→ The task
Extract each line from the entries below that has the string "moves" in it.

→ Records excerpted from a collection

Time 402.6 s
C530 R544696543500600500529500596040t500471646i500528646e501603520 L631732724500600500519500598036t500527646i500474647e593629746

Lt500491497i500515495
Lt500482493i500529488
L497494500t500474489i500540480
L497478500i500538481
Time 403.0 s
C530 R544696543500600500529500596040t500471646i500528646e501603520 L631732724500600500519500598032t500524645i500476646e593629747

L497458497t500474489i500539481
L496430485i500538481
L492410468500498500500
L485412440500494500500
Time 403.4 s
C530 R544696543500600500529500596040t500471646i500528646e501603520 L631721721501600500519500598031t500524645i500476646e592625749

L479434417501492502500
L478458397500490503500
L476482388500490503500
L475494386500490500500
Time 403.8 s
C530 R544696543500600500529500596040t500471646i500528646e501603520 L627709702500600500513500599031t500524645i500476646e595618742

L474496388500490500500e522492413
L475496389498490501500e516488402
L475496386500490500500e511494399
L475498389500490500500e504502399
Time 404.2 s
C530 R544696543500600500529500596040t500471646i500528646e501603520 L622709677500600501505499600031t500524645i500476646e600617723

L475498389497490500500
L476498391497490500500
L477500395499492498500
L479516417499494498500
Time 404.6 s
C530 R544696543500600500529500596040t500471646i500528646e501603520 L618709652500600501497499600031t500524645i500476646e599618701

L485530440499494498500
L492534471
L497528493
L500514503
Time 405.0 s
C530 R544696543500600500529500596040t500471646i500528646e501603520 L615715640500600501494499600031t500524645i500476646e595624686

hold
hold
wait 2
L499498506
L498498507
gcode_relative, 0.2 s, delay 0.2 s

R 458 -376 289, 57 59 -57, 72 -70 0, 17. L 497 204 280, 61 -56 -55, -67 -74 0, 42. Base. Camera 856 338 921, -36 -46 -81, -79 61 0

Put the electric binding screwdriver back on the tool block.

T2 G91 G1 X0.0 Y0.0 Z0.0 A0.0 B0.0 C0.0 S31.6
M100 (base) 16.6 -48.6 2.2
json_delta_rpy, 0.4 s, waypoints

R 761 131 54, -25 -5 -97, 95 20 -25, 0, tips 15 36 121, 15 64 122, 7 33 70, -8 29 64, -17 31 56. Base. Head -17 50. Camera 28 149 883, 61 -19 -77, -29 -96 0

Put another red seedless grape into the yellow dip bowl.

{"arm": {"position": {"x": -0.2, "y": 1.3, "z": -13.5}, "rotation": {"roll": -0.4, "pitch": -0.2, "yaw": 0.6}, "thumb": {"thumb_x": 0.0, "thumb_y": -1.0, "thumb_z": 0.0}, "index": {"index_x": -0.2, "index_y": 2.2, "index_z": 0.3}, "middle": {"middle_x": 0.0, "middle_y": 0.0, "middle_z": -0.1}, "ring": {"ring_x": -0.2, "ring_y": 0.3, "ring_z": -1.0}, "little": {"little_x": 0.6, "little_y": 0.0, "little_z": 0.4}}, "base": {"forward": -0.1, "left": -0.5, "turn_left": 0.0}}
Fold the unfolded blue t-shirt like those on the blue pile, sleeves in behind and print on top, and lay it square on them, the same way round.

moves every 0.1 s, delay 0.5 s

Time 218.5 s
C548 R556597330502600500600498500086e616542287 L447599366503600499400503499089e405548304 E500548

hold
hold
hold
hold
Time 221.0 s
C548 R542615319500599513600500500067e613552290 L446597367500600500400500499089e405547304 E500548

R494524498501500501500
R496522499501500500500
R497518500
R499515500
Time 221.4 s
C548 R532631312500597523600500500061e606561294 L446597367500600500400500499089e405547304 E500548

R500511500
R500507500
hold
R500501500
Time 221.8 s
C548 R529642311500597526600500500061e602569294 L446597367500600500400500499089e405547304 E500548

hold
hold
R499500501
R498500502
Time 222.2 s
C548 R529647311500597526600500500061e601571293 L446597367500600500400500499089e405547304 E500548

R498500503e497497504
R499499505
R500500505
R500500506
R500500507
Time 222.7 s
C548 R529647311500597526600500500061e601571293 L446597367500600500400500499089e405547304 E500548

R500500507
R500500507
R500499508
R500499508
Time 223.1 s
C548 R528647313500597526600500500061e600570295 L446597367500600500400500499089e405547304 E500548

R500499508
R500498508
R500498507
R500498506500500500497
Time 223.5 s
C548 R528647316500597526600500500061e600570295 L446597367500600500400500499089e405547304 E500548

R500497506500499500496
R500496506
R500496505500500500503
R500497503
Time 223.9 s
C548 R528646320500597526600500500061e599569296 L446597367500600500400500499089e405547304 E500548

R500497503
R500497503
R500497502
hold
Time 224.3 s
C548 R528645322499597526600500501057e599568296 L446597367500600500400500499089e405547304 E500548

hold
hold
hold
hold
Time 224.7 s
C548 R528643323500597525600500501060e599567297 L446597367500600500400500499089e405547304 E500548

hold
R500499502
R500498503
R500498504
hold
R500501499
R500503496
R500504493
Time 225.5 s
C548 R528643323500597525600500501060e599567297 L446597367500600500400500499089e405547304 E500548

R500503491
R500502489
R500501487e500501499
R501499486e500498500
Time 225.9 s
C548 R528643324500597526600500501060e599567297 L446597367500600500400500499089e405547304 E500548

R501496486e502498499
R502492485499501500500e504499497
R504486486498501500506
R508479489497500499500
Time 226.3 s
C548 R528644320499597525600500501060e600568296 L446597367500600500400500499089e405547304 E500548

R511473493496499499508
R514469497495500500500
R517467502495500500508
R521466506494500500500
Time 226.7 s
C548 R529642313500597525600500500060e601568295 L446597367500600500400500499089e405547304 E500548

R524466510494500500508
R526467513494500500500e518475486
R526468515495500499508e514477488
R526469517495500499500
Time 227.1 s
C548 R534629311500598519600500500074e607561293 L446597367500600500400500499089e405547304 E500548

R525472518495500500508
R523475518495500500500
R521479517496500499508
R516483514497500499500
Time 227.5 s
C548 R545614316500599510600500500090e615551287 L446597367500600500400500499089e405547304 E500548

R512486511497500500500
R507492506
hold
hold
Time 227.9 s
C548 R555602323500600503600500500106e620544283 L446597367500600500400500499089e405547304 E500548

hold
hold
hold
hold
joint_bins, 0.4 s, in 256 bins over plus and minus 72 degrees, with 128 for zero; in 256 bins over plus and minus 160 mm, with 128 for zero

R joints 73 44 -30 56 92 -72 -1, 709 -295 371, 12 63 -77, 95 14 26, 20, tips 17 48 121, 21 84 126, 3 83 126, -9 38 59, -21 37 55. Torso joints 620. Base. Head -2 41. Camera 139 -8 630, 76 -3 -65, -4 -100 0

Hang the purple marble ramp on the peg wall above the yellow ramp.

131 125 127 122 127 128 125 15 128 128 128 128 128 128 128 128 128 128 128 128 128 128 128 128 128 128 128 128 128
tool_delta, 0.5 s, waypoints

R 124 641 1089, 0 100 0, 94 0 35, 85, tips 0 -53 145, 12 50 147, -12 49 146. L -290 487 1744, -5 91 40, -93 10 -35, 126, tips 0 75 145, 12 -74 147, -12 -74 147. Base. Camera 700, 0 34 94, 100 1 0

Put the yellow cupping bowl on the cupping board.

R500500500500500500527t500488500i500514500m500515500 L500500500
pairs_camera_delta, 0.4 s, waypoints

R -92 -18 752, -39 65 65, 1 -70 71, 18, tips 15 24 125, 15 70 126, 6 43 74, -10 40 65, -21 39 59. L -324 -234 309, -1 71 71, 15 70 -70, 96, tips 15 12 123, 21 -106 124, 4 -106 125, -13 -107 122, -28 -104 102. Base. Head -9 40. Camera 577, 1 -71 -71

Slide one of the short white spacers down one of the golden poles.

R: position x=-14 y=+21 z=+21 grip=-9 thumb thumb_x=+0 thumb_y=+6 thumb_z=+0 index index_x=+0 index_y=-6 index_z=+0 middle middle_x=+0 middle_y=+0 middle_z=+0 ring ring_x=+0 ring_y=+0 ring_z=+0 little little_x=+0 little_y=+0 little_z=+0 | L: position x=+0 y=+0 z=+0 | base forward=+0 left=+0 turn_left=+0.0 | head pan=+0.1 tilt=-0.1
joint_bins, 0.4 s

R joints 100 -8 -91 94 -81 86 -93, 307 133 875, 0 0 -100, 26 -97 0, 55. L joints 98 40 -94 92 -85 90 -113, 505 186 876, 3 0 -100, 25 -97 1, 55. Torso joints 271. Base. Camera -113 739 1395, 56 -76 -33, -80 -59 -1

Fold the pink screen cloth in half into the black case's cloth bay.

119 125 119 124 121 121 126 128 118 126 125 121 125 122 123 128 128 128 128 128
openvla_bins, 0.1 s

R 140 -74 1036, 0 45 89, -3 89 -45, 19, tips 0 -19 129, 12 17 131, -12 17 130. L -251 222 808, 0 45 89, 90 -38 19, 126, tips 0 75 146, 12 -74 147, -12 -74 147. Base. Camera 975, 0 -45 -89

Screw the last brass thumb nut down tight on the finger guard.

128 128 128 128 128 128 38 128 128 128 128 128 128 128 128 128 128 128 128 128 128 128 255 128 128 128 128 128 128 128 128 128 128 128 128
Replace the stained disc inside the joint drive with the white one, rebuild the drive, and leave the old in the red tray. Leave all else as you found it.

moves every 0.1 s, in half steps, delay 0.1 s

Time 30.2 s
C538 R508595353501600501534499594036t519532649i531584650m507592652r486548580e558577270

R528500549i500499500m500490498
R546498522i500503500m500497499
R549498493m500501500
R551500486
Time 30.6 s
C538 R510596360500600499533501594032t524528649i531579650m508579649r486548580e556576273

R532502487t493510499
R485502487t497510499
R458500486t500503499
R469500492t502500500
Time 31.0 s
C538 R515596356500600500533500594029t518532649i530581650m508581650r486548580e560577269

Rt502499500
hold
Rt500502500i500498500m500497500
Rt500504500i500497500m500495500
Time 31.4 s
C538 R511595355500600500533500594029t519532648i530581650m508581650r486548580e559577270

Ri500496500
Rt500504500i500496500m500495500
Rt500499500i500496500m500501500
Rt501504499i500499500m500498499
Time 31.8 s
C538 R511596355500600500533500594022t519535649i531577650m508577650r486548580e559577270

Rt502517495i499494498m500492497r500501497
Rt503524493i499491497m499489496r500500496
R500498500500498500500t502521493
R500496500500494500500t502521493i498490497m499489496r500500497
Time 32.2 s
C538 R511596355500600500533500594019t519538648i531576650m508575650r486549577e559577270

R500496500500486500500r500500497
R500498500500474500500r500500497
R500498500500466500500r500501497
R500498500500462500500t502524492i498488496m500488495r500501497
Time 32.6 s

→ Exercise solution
moves every 0.1 s, delay 0.5 s
moves every 0.1 s, in half steps, delay 0.1 s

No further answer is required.